Name Combustion Engine
Source Mod BuildCraft
ID Name
BuildCraft|Energy:engineBlock:2
Type Block
Stackable Yes (64)
Blast Resistance 25.0
Hardness 5.0
Solid Yes
Transparent Yes
Affected by Gravity No
Emits Light No
Flammable No
Required Tool Wooden Pickaxe

Combustion Engines are the third tier of Engine, and the most powerful in BuildCraft itself, although some engines in other mods surpass them. They are crafted from iron, making them the most expensive of the BuildCraft engines. Combustion engines draw full stacks when used on a Wooden Transport Pipes. They are designed to power machines that require a lot of energy, such as the Quarry.

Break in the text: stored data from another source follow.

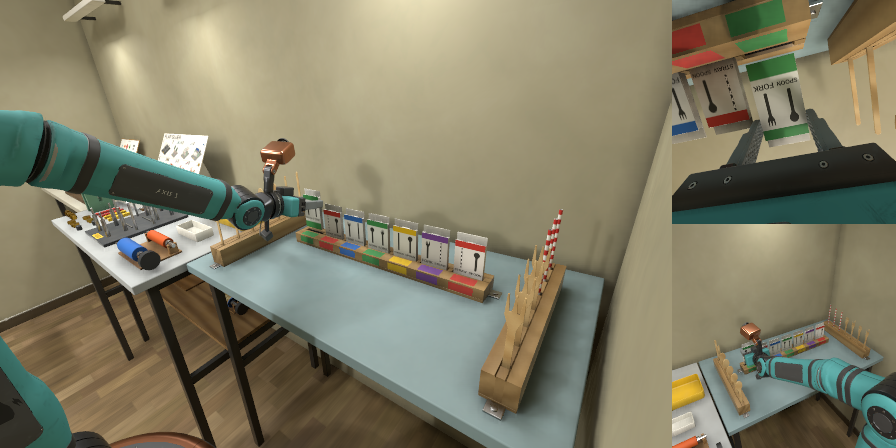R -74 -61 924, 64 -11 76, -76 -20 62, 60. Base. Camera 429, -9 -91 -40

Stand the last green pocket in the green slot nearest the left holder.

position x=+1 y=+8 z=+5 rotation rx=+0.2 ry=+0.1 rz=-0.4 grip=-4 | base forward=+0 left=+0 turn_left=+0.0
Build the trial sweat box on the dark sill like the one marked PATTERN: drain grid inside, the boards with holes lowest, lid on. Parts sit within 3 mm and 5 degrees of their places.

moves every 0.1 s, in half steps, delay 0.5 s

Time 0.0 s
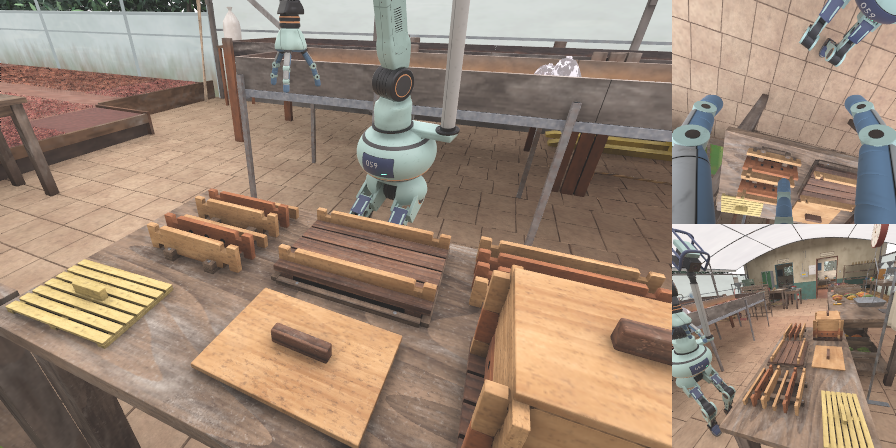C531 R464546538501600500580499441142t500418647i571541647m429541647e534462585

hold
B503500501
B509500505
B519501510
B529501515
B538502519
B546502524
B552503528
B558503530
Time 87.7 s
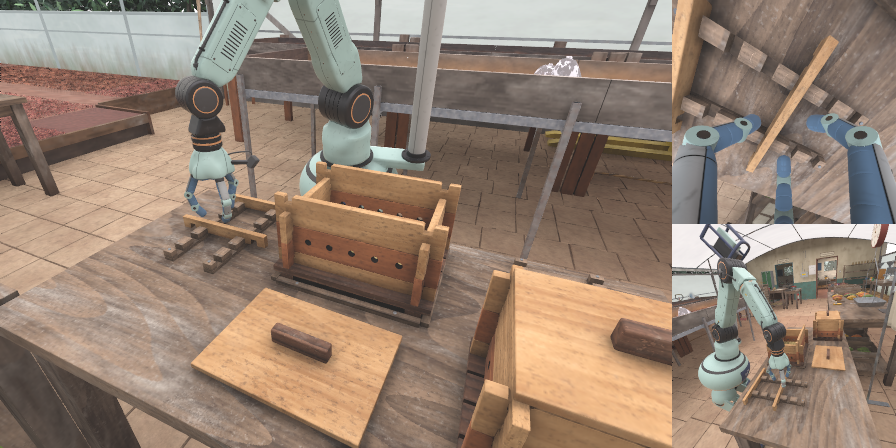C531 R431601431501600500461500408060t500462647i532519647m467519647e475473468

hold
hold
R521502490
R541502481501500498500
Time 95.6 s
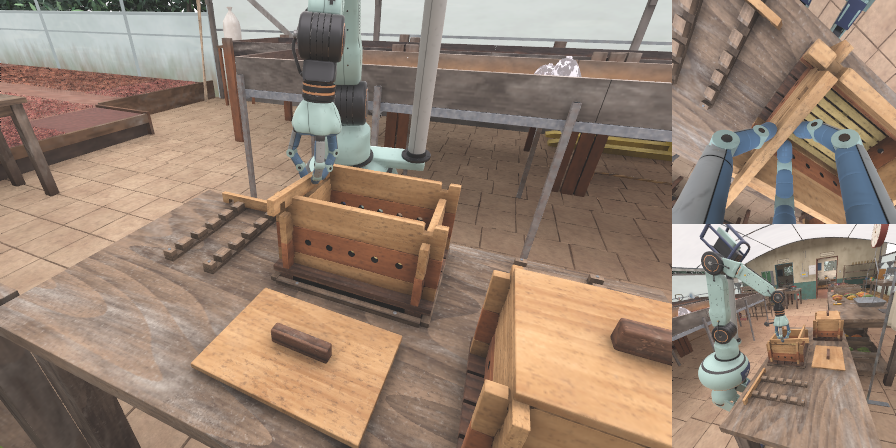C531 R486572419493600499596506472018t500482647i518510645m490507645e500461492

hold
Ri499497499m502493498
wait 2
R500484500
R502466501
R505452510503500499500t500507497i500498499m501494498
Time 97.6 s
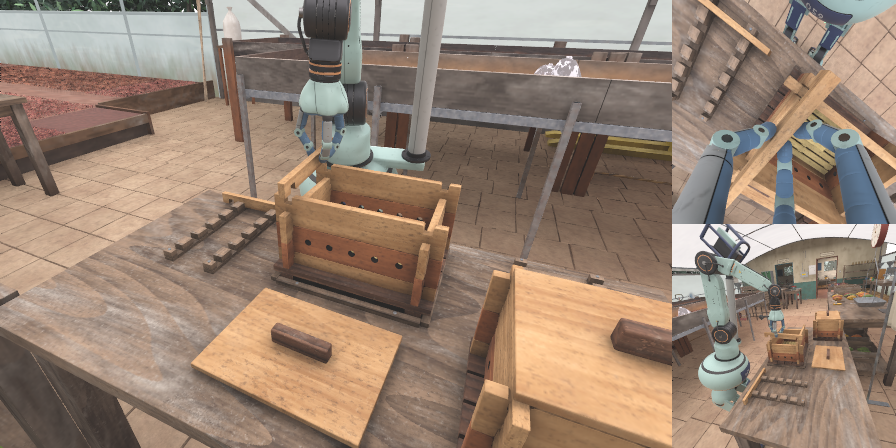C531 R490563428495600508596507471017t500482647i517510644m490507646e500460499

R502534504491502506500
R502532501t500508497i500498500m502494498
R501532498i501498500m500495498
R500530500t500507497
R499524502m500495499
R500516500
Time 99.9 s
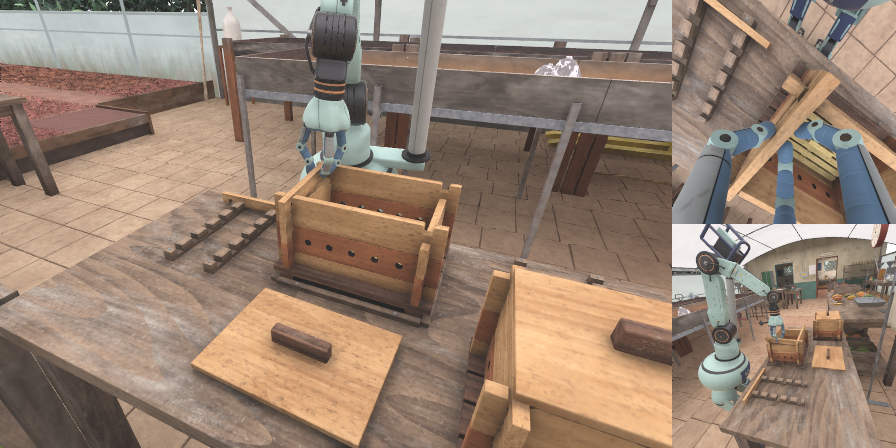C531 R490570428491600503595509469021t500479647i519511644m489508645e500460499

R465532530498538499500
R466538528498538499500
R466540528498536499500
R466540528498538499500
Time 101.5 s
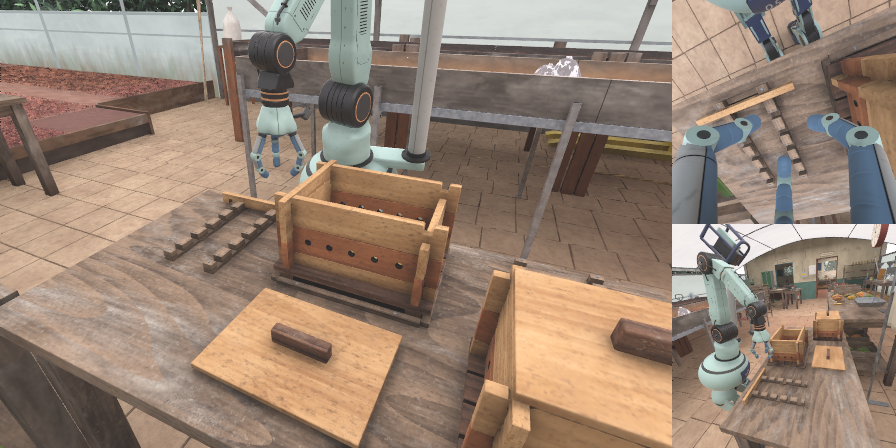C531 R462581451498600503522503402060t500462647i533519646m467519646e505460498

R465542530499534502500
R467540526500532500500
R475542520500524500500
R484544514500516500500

To use a combustion engine you must first fuel it with Lava, Biofuel, Oil, Traincraft Diesel (which is the same as Oil), Traincraft Refined Fuel or Fuel and also keep its cooling tanks full of water. Without water the engine will quickly overheat, so it's advised to have an infinite water supply for the combustion engine to prevent explosions. It provides a clear warning when it is overheating: The combustion engine will ONLY become orange or red when there is no water left. While water is present the engine will heat up to 4,900.3 degrees Celsius on oil, 4,500.5 degrees Celsius on biofuel and 4,900.6 degrees Celsius on fuel. The explosion of a combustion engine occurs when its temperature reaches 10,000 °C and is large enough to break 2 layers of stone.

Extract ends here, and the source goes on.